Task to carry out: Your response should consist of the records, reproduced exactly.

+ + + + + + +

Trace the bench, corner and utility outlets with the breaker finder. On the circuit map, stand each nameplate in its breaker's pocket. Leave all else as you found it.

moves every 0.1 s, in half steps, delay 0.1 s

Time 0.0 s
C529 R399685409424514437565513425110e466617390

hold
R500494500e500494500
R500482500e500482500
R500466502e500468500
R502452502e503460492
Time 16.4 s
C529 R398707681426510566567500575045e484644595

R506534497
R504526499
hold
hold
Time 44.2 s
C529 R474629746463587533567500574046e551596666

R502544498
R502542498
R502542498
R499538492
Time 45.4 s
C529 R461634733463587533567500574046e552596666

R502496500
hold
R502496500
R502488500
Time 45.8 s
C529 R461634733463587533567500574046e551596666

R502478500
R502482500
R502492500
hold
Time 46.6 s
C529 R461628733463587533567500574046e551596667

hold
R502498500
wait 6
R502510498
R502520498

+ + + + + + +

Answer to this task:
Trace the bench, corner and utility outlets with the breaker finder. On the circuit map, stand each nameplate in its breaker's pocket. Leave all else as you found it.

moves every 0.1 s, in half steps, delay 0.1 s

Time 0.0 s
C529 R399685409424514437565513425110e466617390

hold
R500494500e500494500
R500482500e500482500
R500466502e500468500
R502452502e503460492
Time 16.4 s
C529 R398707681426510566567500575045e484644595

R506534497
R504526499
hold
hold
Time 44.2 s
C529 R474629746463587533567500574046e551596666

R502544498
R502542498
R502542498
R499538492
Time 45.4 s
C529 R461634733463587533567500574046e552596666

R502496500
hold
R502496500
R502488500
Time 45.8 s
C529 R461634733463587533567500574046e551596666

R502478500
R502482500
R502492500
hold
Time 46.6 s
C529 R461628733463587533567500574046e551596667

hold
R502498500
wait 6
R502510498
R502520498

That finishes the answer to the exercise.